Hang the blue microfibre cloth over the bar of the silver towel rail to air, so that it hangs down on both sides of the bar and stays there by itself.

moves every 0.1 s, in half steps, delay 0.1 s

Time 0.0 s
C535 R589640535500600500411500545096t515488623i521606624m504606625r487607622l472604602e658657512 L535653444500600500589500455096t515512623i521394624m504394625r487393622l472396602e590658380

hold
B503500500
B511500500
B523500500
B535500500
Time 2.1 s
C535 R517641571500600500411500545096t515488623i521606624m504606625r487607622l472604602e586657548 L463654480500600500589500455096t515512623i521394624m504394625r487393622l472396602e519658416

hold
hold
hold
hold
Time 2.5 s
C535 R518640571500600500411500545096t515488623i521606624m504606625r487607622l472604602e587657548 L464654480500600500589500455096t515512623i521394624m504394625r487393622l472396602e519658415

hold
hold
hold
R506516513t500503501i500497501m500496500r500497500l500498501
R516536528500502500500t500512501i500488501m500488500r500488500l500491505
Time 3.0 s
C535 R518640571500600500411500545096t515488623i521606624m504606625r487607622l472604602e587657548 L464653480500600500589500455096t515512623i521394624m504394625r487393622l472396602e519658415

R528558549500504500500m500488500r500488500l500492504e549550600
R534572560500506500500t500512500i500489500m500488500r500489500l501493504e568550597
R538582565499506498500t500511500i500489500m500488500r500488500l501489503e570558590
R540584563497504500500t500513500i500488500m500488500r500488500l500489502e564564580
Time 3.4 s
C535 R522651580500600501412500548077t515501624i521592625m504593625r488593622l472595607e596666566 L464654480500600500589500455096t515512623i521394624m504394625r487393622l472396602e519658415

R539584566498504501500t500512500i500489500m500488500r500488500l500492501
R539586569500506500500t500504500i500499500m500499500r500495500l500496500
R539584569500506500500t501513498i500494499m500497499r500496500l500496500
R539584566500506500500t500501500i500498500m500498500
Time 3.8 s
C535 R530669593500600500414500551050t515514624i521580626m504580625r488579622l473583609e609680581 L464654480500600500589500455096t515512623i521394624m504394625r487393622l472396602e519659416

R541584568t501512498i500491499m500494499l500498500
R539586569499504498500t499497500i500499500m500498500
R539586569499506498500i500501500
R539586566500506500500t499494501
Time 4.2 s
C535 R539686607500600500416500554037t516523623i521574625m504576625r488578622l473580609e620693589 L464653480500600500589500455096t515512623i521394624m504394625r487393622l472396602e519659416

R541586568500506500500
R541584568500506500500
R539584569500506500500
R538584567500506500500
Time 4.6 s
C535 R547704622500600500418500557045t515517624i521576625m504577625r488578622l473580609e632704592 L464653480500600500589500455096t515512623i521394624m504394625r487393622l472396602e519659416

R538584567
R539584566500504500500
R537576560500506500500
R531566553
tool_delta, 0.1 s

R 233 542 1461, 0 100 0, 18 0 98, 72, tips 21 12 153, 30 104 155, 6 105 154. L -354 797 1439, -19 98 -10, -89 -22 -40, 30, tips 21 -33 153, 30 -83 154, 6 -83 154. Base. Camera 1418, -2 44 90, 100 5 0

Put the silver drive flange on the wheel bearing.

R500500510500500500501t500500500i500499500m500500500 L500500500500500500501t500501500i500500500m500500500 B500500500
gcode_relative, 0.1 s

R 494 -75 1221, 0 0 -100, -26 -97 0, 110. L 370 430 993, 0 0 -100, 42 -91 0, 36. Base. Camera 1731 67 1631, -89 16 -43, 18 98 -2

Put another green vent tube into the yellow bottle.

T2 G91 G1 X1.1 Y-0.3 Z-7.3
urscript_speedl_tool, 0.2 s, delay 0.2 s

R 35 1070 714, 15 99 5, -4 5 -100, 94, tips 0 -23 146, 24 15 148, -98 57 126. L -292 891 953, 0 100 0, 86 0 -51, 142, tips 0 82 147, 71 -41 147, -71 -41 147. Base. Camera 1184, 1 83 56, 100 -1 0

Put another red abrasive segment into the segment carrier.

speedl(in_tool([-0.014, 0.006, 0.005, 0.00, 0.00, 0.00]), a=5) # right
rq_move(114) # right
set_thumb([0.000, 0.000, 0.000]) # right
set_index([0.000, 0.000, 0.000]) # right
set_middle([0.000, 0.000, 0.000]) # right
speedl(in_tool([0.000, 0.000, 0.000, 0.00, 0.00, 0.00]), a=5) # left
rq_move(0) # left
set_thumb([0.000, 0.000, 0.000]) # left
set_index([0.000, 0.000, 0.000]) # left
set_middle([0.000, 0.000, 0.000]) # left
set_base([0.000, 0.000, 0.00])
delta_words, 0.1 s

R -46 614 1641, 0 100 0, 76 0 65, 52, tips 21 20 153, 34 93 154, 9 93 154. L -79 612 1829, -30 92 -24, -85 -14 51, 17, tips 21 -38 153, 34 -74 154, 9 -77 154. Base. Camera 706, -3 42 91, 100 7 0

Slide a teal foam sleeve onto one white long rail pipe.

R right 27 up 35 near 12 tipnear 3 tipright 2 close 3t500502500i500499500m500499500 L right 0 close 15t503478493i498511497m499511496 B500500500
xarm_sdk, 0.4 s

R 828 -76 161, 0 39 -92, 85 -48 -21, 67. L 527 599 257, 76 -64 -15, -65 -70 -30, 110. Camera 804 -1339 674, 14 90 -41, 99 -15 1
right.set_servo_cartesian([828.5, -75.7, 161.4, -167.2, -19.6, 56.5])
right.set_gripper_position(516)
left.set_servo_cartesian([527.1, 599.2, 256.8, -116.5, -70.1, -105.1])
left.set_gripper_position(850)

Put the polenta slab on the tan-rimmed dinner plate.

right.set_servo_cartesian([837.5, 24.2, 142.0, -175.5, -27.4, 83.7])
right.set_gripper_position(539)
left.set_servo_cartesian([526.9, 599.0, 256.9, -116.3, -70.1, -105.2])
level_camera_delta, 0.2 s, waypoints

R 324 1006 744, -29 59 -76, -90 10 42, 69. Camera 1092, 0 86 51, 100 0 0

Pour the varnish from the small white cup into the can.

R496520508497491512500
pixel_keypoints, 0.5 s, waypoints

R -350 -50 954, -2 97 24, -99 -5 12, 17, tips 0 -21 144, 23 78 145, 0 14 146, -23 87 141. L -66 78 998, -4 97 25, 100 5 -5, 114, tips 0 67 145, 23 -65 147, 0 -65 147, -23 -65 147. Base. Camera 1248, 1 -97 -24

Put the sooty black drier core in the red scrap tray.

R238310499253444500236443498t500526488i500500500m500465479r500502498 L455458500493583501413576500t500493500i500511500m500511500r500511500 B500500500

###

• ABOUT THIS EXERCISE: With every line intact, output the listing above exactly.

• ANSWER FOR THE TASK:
Hang the blue microfibre cloth over the bar of the silver towel rail to air, so that it hangs down on both sides of the bar and stays there by itself.

moves every 0.1 s, in half steps, delay 0.1 s

Time 0.0 s
C535 R589640535500600500411500545096t515488623i521606624m504606625r487607622l472604602e658657512 L535653444500600500589500455096t515512623i521394624m504394625r487393622l472396602e590658380

hold
B503500500
B511500500
B523500500
B535500500
Time 2.1 s
C535 R517641571500600500411500545096t515488623i521606624m504606625r487607622l472604602e586657548 L463654480500600500589500455096t515512623i521394624m504394625r487393622l472396602e519658416

hold
hold
hold
hold
Time 2.5 s
C535 R518640571500600500411500545096t515488623i521606624m504606625r487607622l472604602e587657548 L464654480500600500589500455096t515512623i521394624m504394625r487393622l472396602e519658415

hold
hold
hold
R506516513t500503501i500497501m500496500r500497500l500498501
R516536528500502500500t500512501i500488501m500488500r500488500l500491505
Time 3.0 s
C535 R518640571500600500411500545096t515488623i521606624m504606625r487607622l472604602e587657548 L464653480500600500589500455096t515512623i521394624m504394625r487393622l472396602e519658415

R528558549500504500500m500488500r500488500l500492504e549550600
R534572560500506500500t500512500i500489500m500488500r500489500l501493504e568550597
R538582565499506498500t500511500i500489500m500488500r500488500l501489503e570558590
R540584563497504500500t500513500i500488500m500488500r500488500l500489502e564564580
Time 3.4 s
C535 R522651580500600501412500548077t515501624i521592625m504593625r488593622l472595607e596666566 L464654480500600500589500455096t515512623i521394624m504394625r487393622l472396602e519658415

R539584566498504501500t500512500i500489500m500488500r500488500l500492501
R539586569500506500500t500504500i500499500m500499500r500495500l500496500
R539584569500506500500t501513498i500494499m500497499r500496500l500496500
R539584566500506500500t500501500i500498500m500498500
Time 3.8 s
C535 R530669593500600500414500551050t515514624i521580626m504580625r488579622l473583609e609680581 L464654480500600500589500455096t515512623i521394624m504394625r487393622l472396602e519659416

R541584568t501512498i500491499m500494499l500498500
R539586569499504498500t499497500i500499500m500498500
R539586569499506498500i500501500
R539586566500506500500t499494501
Time 4.2 s
C535 R539686607500600500416500554037t516523623i521574625m504576625r488578622l473580609e620693589 L464653480500600500589500455096t515512623i521394624m504394625r487393622l472396602e519659416

R541586568500506500500
R541584568500506500500
R539584569500506500500
R538584567500506500500
Time 4.6 s
C535 R547704622500600500418500557045t515517624i521576625m504577625r488578622l473580609e632704592 L464653480500600500589500455096t515512623i521394624m504394625r487393622l472396602e519659416

R538584567
R539584566500504500500
R537576560500506500500
R531566553
tool_delta, 0.1 s

R 233 542 1461, 0 100 0, 18 0 98, 72, tips 21 12 153, 30 104 155, 6 105 154. L -354 797 1439, -19 98 -10, -89 -22 -40, 30, tips 21 -33 153, 30 -83 154, 6 -83 154. Base. Camera 1418, -2 44 90, 100 5 0

Put the silver drive flange on the wheel bearing.

R500500510500500500501t500500500i500499500m500500500 L500500500500500500501t500501500i500500500m500500500 B500500500
gcode_relative, 0.1 s

R 494 -75 1221, 0 0 -100, -26 -97 0, 110. L 370 430 993, 0 0 -100, 42 -91 0, 36. Base. Camera 1731 67 1631, -89 16 -43, 18 98 -2

Put another green vent tube into the yellow bottle.

T2 G91 G1 X1.1 Y-0.3 Z-7.3
urscript_speedl_tool, 0.2 s, delay 0.2 s

R 35 1070 714, 15 99 5, -4 5 -100, 94, tips 0 -23 146, 24 15 148, -98 57 126. L -292 891 953, 0 100 0, 86 0 -51, 142, tips 0 82 147, 71 -41 147, -71 -41 147. Base. Camera 1184, 1 83 56, 100 -1 0

Put another red abrasive segment into the segment carrier.

speedl(in_tool([-0.014, 0.006, 0.005, 0.00, 0.00, 0.00]), a=5) # right
rq_move(114) # right
set_thumb([0.000, 0.000, 0.000]) # right
set_index([0.000, 0.000, 0.000]) # right
set_middle([0.000, 0.000, 0.000]) # right
speedl(in_tool([0.000, 0.000, 0.000, 0.00, 0.00, 0.00]), a=5) # left
rq_move(0) # left
set_thumb([0.000, 0.000, 0.000]) # left
set_index([0.000, 0.000, 0.000]) # left
set_middle([0.000, 0.000, 0.000]) # left
set_base([0.000, 0.000, 0.00])
delta_words, 0.1 s

R -46 614 1641, 0 100 0, 76 0 65, 52, tips 21 20 153, 34 93 154, 9 93 154. L -79 612 1829, -30 92 -24, -85 -14 51, 17, tips 21 -38 153, 34 -74 154, 9 -77 154. Base. Camera 706, -3 42 91, 100 7 0

Slide a teal foam sleeve onto one white long rail pipe.

R right 27 up 35 near 12 tipnear 3 tipright 2 close 3t500502500i500499500m500499500 L right 0 close 15t503478493i498511497m499511496 B500500500
xarm_sdk, 0.4 s

R 828 -76 161, 0 39 -92, 85 -48 -21, 67. L 527 599 257, 76 -64 -15, -65 -70 -30, 110. Camera 804 -1339 674, 14 90 -41, 99 -15 1
right.set_servo_cartesian([828.5, -75.7, 161.4, -167.2, -19.6, 56.5])
right.set_gripper_position(516)
left.set_servo_cartesian([527.1, 599.2, 256.8, -116.5, -70.1, -105.1])
left.set_gripper_position(850)

Put the polenta slab on the tan-rimmed dinner plate.

right.set_servo_cartesian([837.5, 24.2, 142.0, -175.5, -27.4, 83.7])
right.set_gripper_position(539)
left.set_servo_cartesian([526.9, 599.0, 256.9, -116.3, -70.1, -105.2])
level_camera_delta, 0.2 s, waypoints

R 324 1006 744, -29 59 -76, -90 10 42, 69. Camera 1092, 0 86 51, 100 0 0

Pour the varnish from the small white cup into the can.

R496520508497491512500
pixel_keypoints, 0.5 s, waypoints

R -350 -50 954, -2 97 24, -99 -5 12, 17, tips 0 -21 144, 23 78 145, 0 14 146, -23 87 141. L -66 78 998, -4 97 25, 100 5 -5, 114, tips 0 67 145, 23 -65 147, 0 -65 147, -23 -65 147. Base. Camera 1248, 1 -97 -24

Put the sooty black drier core in the red scrap tray.

R238310499253444500236443498t500526488i500500500m500465479r500502498 L455458500493583501413576500t500493500i500511500m500511500r500511500 B500500500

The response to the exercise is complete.